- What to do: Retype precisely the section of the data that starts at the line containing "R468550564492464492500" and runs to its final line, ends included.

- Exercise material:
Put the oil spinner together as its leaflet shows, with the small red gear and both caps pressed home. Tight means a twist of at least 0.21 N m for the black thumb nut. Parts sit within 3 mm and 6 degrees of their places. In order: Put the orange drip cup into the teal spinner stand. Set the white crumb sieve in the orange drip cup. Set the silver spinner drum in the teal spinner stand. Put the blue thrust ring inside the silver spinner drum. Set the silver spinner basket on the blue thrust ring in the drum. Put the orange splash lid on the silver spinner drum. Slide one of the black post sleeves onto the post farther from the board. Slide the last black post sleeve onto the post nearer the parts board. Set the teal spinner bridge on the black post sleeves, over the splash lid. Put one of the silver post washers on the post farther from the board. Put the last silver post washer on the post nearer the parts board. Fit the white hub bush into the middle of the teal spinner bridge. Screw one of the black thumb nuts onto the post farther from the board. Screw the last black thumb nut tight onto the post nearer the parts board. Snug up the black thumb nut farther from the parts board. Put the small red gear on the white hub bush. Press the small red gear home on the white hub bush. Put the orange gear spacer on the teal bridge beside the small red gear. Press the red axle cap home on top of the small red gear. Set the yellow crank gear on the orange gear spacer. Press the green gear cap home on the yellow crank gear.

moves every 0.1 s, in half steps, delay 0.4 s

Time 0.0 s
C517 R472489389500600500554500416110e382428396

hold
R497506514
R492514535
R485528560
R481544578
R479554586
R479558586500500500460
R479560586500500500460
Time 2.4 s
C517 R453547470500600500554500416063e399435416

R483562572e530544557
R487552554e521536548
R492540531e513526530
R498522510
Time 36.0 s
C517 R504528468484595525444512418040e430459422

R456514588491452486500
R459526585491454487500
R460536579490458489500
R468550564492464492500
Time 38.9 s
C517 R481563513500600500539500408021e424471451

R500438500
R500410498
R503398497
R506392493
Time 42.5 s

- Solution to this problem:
R468550564492464492500
Time 38.9 s
C517 R481563513500600500539500408021e424471451

R500438500
R500410498
R503398497
R506392493
Time 42.5 s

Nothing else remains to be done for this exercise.